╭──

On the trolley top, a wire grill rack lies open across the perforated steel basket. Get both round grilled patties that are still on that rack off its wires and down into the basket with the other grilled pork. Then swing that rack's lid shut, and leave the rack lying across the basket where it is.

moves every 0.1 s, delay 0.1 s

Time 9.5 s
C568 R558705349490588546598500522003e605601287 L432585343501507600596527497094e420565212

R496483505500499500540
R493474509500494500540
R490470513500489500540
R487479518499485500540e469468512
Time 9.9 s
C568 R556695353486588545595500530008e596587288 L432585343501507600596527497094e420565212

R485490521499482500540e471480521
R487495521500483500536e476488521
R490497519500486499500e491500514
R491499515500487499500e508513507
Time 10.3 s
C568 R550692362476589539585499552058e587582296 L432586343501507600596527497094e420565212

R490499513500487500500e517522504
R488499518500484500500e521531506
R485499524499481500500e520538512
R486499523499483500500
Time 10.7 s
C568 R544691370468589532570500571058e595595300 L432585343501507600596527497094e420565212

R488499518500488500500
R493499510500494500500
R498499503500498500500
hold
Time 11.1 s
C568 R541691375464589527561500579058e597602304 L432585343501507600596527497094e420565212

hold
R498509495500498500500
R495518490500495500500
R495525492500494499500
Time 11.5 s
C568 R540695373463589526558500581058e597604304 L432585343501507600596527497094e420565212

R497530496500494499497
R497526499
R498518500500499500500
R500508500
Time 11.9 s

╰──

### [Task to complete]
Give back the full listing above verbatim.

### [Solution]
On the trolley top, a wire grill rack lies open across the perforated steel basket. Get both round grilled patties that are still on that rack off its wires and down into the basket with the other grilled pork. Then swing that rack's lid shut, and leave the rack lying across the basket where it is.

moves every 0.1 s, delay 0.1 s

Time 9.5 s
C568 R558705349490588546598500522003e605601287 L432585343501507600596527497094e420565212

R496483505500499500540
R493474509500494500540
R490470513500489500540
R487479518499485500540e469468512
Time 9.9 s
C568 R556695353486588545595500530008e596587288 L432585343501507600596527497094e420565212

R485490521499482500540e471480521
R487495521500483500536e476488521
R490497519500486499500e491500514
R491499515500487499500e508513507
Time 10.3 s
C568 R550692362476589539585499552058e587582296 L432586343501507600596527497094e420565212

R490499513500487500500e517522504
R488499518500484500500e521531506
R485499524499481500500e520538512
R486499523499483500500
Time 10.7 s
C568 R544691370468589532570500571058e595595300 L432585343501507600596527497094e420565212

R488499518500488500500
R493499510500494500500
R498499503500498500500
hold
Time 11.1 s
C568 R541691375464589527561500579058e597602304 L432585343501507600596527497094e420565212

hold
R498509495500498500500
R495518490500495500500
R495525492500494499500
Time 11.5 s
C568 R540695373463589526558500581058e597604304 L432585343501507600596527497094e420565212

R497530496500494499497
R497526499
R498518500500499500500
R500508500
Time 11.9 s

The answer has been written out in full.